A simple WhatsApp security flaw exposed 3.5 billion phone numbers

Mass adoption of WhatsApp It stems in part from how easy it is to find a new contact on the messaging platform: Add someone’s phone number, and WhatsApp will instantly show if they’re on the service, often showing their profile picture and name.

It seems to repeat the same trick a billion times with every possible phone number, and the same feature can also serve as a handy way to get the cell number of almost every WhatsApp user on earth — along with, in many cases, profile pictures and text identifying each of those users. The result is the widespread release of personal information for a significant portion of the world’s population.
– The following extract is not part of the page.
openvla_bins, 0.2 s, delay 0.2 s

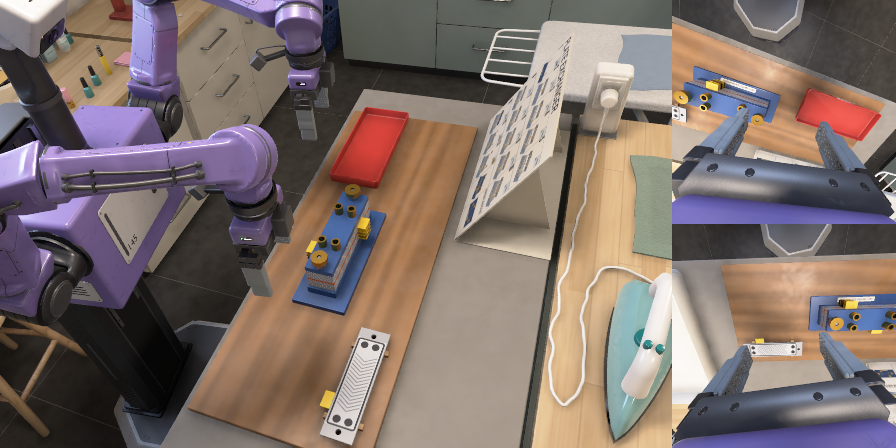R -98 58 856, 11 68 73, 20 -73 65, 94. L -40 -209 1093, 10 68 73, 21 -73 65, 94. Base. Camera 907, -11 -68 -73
A group of Austrian researchers have now shown that they were able to use the simple method of checking all possible numbers in WhatsApp call detection to extract the phone numbers of 3.5 billion users of the messaging service. For about 57 percent of these users, they also found that they could access their profile photos, and for another 29 percent, they could access the text on their profiles. The service’s parent company, Meta, has yet to limit the speed or number of contact discovery requests that researchers can make by interacting with WhatsApp’s browser-based app, which allows them to review nearly 100 million numbers per hour, they say, despite an earlier warning about the data being leaked by another researcher in 2017.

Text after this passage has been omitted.